1141. Microsurgical Treatment of Cerebral Aneurysms after prior Endovascular Therapy: Single Center Series and Systematic Review
Authors: Anil Kumar Roy, MD; Lucas Phillip, MD; Brian Howard, MD; Charles Cawley, MD; Jonathan Grossberg, MD; Daniel Barrow, MD (Atlanta, GA)
Introduction: Since its introduction in the early 90s, endovascular treatment of cerebral aneurysms has had a steady upward trend and is currently the primary mode of treatment for most intracranial aneurysms. Concurrently, the need for retreatment of aneurysms after prior endovascular treatment has continued to grow, some of which can only be treated with microsurgical techniques. The factors that dictate outcomes in this group of patients are incompletely understood. Methods: The senior author’s records since 2002 were retrospectively reviewed for aneurysms treated after prior endovascular treatment. Demographics, treatment details and imaging were reviewed for all patients. A systematic review of the literature on microsurgical treatment of aneurysms previously treated by endovascular therapy was also conducted.
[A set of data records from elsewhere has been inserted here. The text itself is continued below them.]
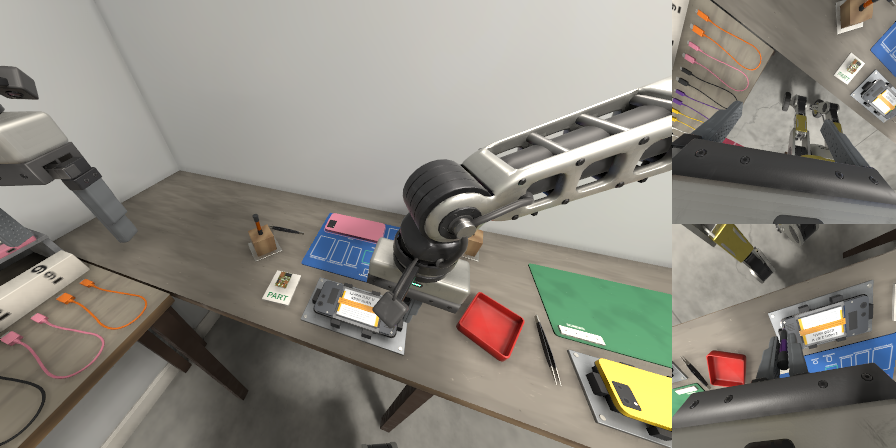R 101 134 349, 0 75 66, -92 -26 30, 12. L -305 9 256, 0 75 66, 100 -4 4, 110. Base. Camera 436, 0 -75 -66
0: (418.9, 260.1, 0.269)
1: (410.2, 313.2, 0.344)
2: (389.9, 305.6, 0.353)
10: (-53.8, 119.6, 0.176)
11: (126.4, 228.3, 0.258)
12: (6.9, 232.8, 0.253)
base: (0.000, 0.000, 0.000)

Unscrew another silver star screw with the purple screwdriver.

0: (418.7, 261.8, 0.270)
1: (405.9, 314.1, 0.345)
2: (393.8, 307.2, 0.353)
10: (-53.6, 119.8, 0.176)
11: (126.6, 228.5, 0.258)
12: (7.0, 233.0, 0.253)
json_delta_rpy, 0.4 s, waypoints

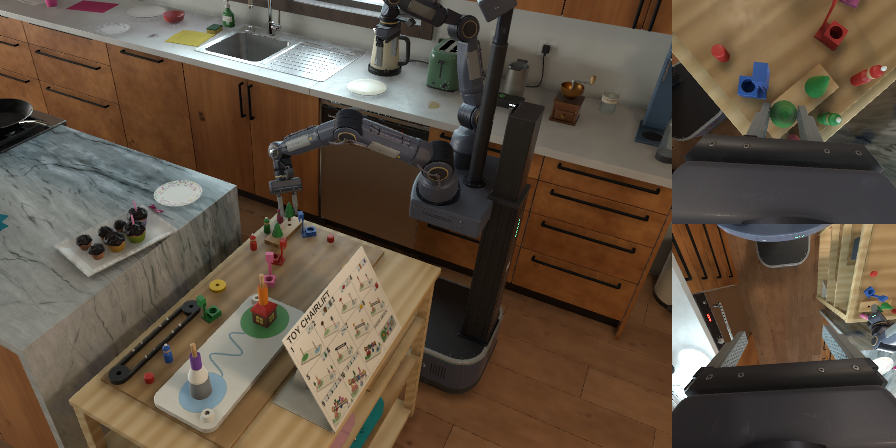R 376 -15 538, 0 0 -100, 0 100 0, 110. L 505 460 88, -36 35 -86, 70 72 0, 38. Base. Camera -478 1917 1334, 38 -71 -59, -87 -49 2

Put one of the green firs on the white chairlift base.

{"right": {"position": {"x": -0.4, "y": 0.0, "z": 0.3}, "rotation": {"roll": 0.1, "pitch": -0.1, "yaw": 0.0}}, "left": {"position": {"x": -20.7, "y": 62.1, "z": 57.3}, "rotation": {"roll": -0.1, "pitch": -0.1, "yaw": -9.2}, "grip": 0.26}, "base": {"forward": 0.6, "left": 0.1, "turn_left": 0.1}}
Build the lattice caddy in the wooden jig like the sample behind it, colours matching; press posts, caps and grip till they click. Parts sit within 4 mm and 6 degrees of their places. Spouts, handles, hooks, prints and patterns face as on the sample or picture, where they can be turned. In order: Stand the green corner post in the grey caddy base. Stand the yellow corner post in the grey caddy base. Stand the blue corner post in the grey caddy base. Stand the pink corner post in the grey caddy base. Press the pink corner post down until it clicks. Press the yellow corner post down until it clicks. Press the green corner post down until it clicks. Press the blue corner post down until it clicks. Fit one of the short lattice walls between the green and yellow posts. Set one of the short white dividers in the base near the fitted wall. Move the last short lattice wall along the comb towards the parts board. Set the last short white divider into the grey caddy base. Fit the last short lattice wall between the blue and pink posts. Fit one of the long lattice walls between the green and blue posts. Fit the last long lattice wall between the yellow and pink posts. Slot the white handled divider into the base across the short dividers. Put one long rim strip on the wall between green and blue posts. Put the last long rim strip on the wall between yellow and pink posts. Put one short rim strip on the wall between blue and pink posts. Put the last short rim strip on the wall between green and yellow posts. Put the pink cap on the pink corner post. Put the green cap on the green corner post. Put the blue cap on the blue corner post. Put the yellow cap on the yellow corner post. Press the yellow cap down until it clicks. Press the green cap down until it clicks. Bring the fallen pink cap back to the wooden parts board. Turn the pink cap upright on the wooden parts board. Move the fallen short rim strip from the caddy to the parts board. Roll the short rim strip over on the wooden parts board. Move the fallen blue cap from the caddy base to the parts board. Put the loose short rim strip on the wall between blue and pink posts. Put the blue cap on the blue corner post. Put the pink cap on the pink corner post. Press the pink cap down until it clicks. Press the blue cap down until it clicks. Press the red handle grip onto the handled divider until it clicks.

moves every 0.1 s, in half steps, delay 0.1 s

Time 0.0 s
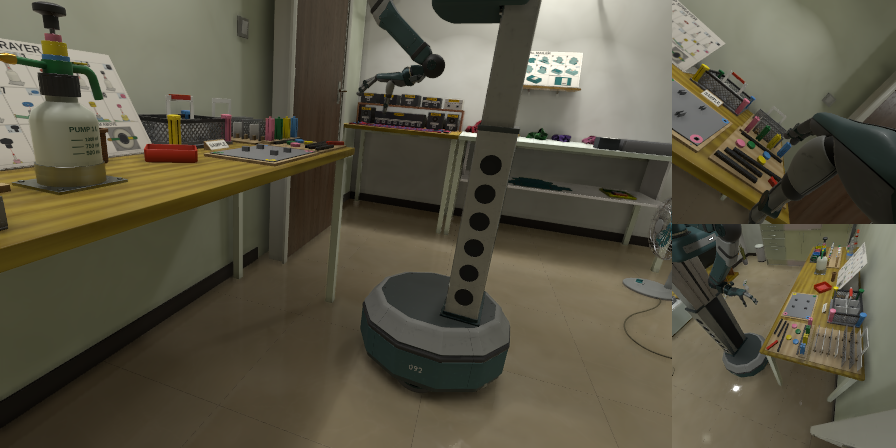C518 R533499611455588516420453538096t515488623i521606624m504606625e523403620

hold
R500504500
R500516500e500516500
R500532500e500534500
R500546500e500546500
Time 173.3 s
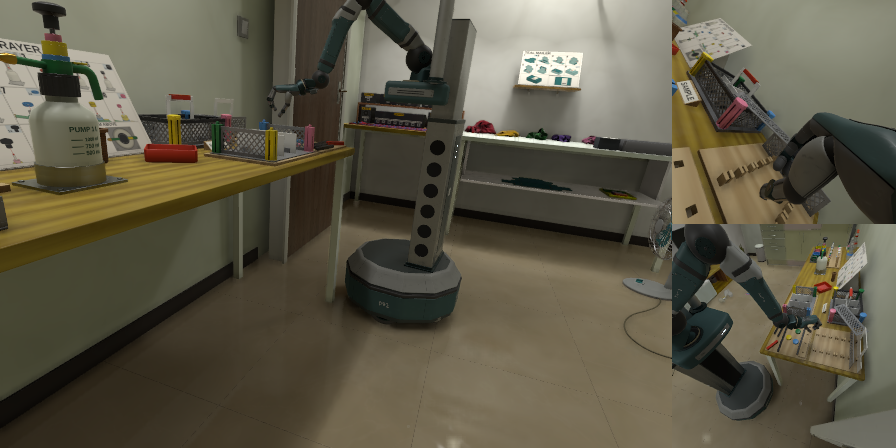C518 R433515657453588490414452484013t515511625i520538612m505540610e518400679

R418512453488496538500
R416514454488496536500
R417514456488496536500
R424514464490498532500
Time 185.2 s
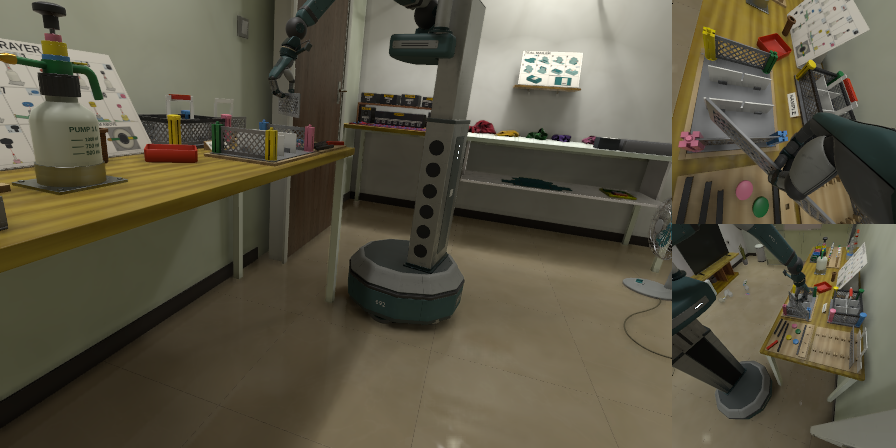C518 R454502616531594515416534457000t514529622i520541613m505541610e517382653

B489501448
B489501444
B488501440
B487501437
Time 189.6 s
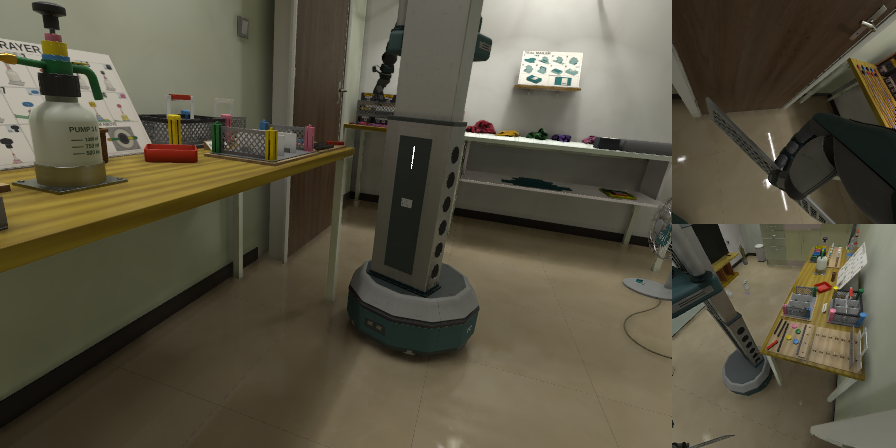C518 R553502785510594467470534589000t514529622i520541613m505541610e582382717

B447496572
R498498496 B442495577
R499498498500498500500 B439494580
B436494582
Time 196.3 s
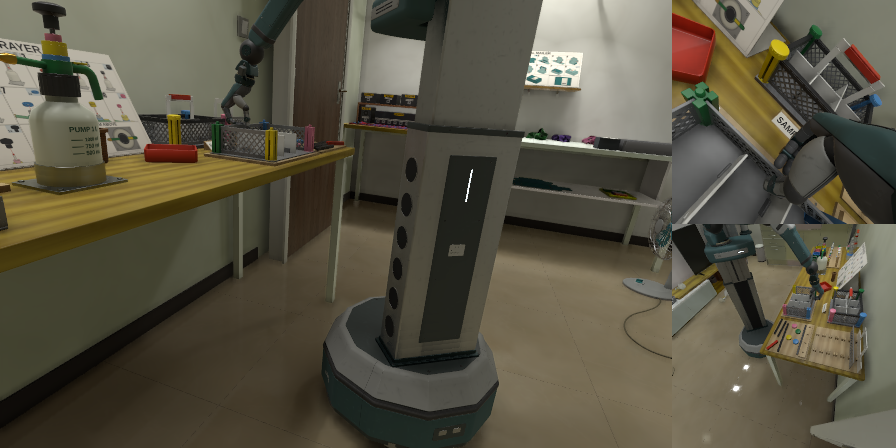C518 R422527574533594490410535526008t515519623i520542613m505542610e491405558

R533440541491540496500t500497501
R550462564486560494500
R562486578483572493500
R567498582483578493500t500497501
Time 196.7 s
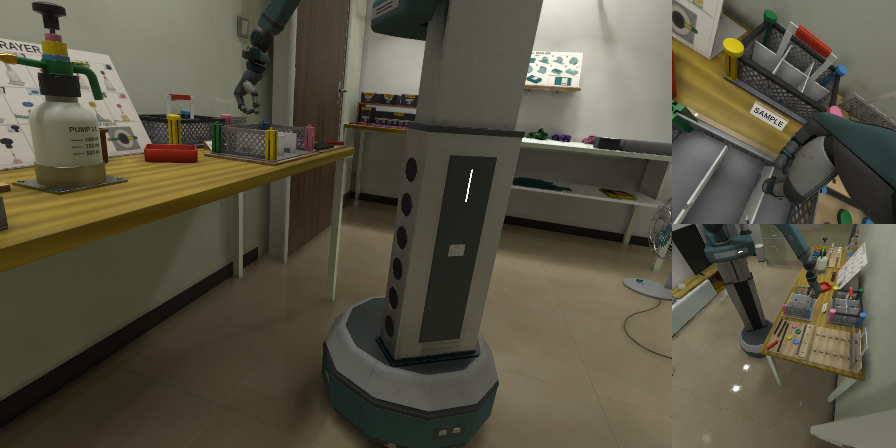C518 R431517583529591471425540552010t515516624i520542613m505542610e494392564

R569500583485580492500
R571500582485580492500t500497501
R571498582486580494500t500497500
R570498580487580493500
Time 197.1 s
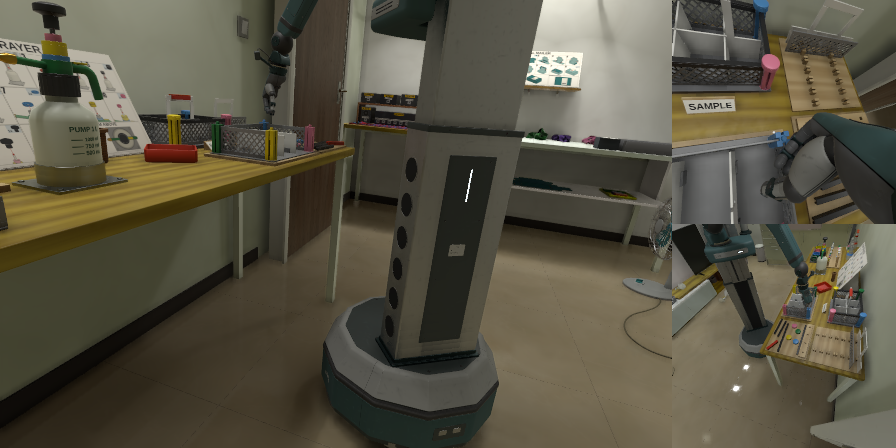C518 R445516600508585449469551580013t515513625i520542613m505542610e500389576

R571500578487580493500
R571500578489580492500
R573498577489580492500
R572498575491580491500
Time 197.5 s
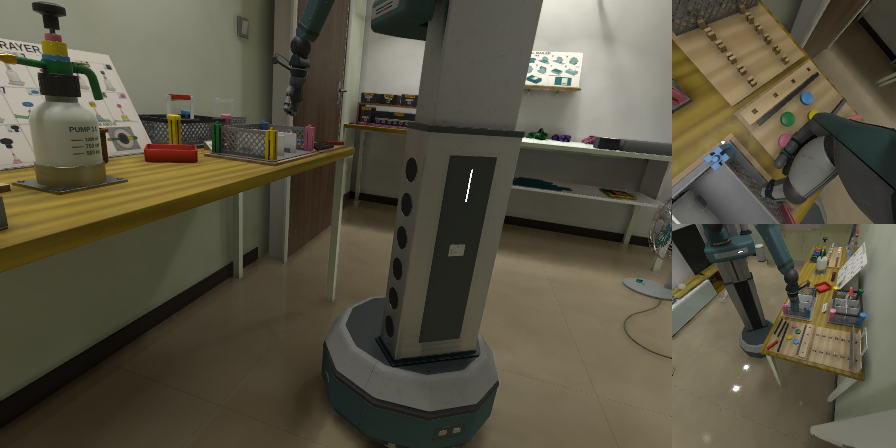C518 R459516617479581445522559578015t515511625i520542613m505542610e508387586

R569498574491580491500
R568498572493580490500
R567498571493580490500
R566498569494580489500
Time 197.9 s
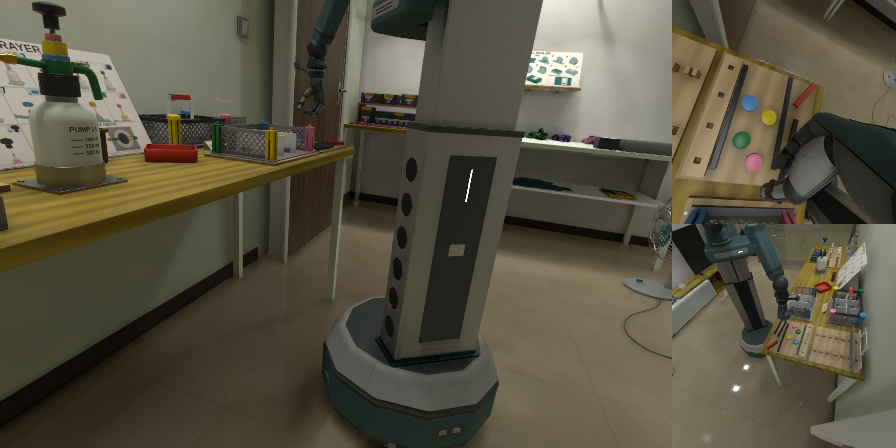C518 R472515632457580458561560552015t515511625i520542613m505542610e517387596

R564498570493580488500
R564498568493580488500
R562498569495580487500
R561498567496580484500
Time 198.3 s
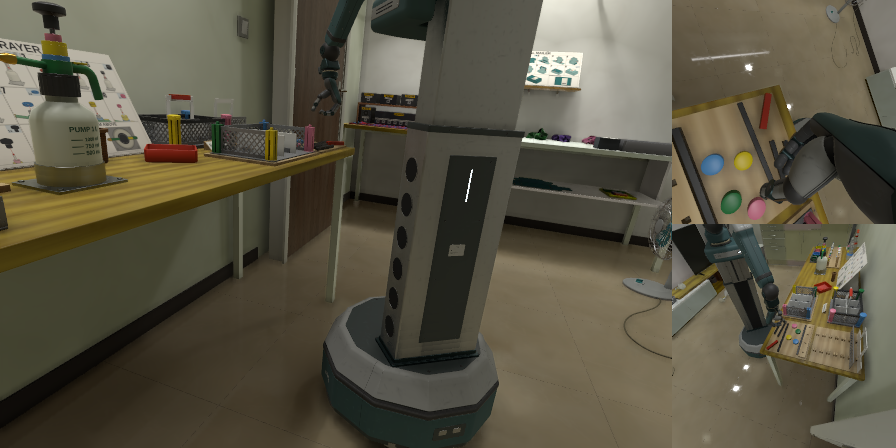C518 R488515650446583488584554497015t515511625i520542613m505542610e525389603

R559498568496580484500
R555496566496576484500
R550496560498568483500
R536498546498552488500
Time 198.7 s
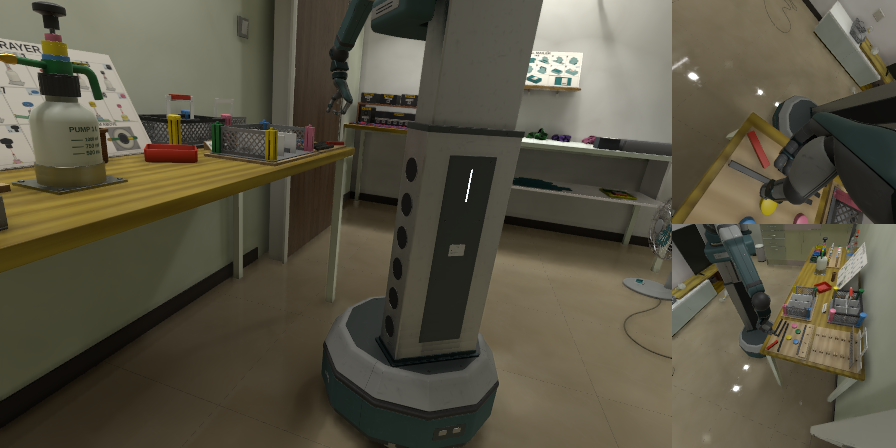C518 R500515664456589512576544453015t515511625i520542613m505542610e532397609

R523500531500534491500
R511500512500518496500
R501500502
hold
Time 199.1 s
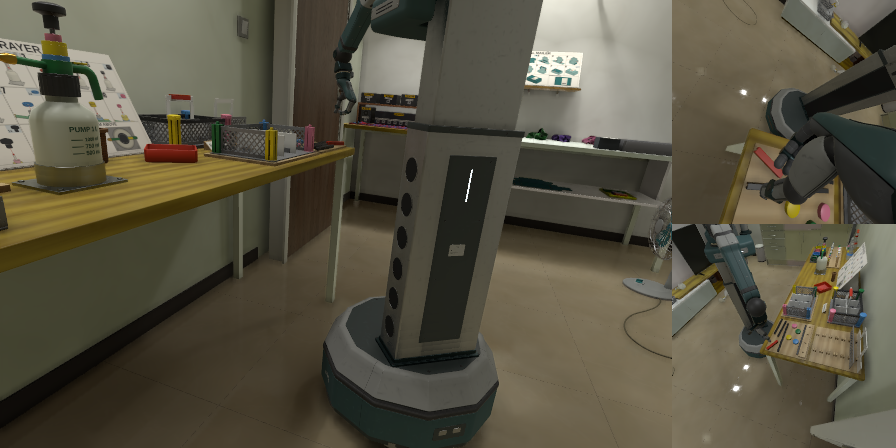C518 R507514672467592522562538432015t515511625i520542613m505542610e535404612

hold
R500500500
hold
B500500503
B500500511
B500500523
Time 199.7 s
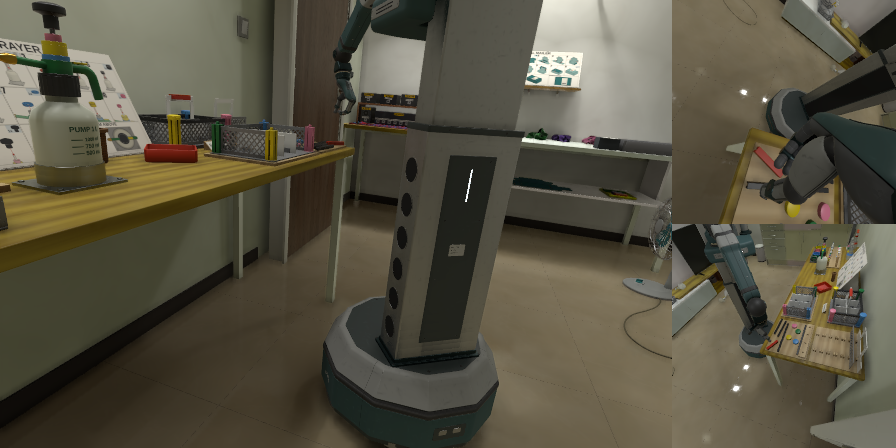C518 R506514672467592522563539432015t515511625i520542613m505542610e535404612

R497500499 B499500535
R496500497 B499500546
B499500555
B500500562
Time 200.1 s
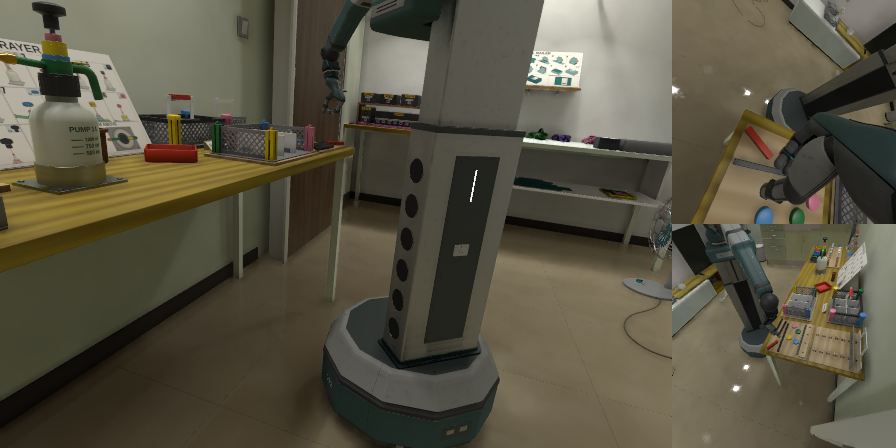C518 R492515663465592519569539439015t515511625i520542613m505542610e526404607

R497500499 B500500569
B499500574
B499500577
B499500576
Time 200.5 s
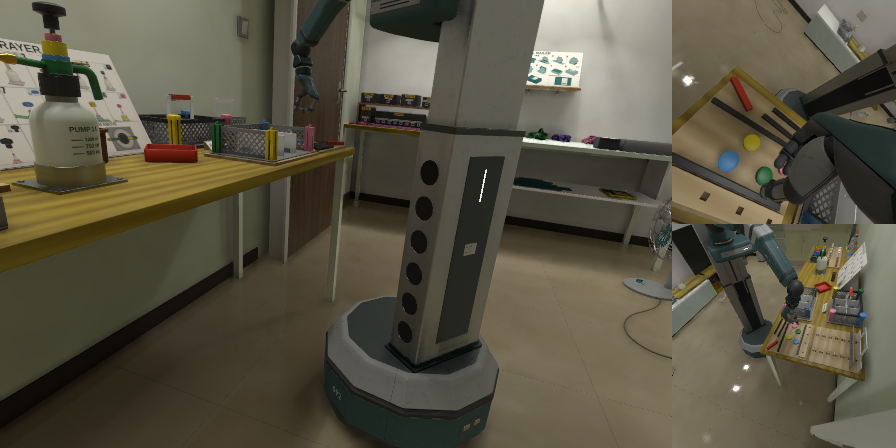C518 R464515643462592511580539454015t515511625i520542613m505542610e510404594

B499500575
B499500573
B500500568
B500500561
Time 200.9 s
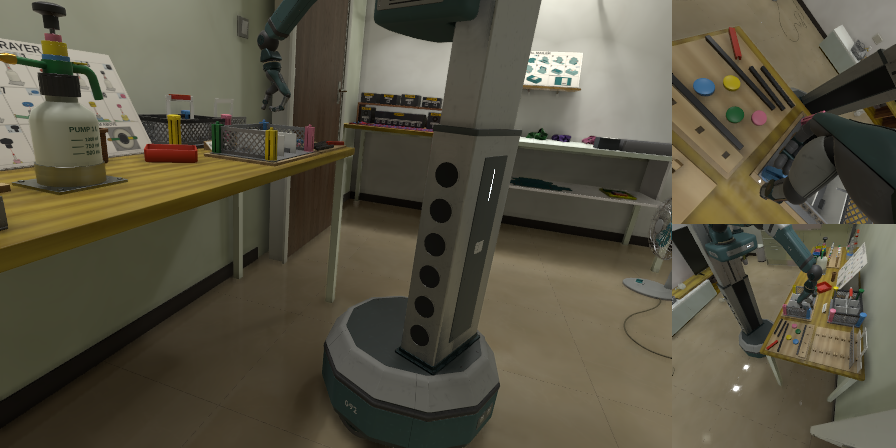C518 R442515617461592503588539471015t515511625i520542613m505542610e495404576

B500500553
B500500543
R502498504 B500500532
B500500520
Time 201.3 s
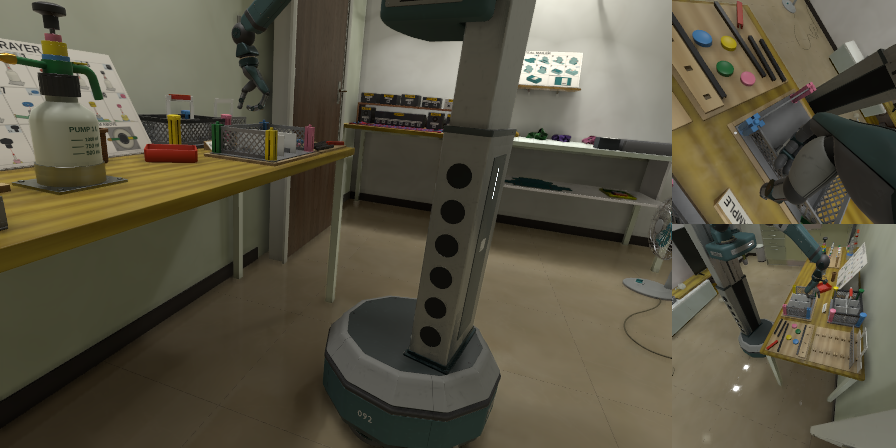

Results: A total of 91 patients were identified from the review. Mean age at the time of initial treatment was 49 ± 12.68 years. Most patients initially presented with subarachnoid hemorrhage prior to initial endovascular treatment, with only 11 (12%) patients presenting with incidentally discovered lesions. mRS at discharge after initial treatment was good (0-3) in 81.4% of cases. Functional outcomes at the last known follow-up revealed a mRS of 0-3 in 74 (81.3%) patients. Only aneurysm neck size was found to be a significant predictor of surgical complications (Wald χ 2 =10.79, p=0.0010) with an odds ratio of 2.32 (95% CI: 1.40 , 3.83) for a 2mm increase in neck size. Systematic review identified 37 studies that were used to pool data on 370 total patients. Although type of surgery was identified as a predictor of poor outcomes this was significantly confounded by Hunt and Hess grade in the systematic review. Conclusion: Favorable outcomes can be obtained even for highly complex cerebral aneurysms that have failed endovascular treatment at high volume cerebrovascular centers. Initial presentation grade and aneurysm size are important predictors of final outcomes.